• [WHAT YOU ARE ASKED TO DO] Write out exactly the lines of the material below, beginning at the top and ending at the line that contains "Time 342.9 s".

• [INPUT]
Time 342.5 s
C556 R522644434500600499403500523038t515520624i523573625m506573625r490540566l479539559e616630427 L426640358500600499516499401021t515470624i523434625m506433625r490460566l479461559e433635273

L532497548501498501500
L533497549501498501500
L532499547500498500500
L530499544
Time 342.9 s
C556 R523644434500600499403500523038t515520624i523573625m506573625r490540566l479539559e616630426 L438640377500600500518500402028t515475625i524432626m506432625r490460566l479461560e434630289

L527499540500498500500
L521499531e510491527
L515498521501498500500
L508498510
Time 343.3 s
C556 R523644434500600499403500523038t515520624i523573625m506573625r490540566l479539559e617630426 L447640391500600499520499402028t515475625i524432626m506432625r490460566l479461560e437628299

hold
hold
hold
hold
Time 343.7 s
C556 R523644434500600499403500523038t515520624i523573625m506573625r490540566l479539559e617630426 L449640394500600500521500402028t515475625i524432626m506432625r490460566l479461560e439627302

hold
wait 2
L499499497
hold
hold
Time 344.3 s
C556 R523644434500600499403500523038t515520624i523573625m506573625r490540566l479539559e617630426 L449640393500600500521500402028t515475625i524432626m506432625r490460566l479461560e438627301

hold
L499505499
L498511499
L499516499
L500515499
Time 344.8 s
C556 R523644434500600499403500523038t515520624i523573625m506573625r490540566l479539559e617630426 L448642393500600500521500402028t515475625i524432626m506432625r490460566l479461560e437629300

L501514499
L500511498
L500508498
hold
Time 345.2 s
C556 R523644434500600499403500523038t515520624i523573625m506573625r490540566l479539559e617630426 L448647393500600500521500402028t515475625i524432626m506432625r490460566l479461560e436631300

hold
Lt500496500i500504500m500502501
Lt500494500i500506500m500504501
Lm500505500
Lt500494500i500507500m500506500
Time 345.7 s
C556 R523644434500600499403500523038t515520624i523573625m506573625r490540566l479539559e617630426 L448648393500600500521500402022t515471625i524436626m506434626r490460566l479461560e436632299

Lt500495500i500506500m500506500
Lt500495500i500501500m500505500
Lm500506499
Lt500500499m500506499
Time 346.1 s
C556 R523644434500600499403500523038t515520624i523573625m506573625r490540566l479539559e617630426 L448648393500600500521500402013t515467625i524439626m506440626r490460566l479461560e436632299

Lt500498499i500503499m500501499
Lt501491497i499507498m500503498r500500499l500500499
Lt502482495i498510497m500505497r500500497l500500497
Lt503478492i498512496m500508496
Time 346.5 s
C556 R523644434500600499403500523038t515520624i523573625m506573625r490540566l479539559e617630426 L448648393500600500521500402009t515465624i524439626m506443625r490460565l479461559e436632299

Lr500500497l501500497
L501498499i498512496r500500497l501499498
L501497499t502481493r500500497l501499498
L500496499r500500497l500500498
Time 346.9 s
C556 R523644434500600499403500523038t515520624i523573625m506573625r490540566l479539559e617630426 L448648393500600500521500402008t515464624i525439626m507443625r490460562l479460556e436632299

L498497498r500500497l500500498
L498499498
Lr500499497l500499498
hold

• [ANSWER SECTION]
Time 342.5 s
C556 R522644434500600499403500523038t515520624i523573625m506573625r490540566l479539559e616630427 L426640358500600499516499401021t515470624i523434625m506433625r490460566l479461559e433635273

L532497548501498501500
L533497549501498501500
L532499547500498500500
L530499544
Time 342.9 s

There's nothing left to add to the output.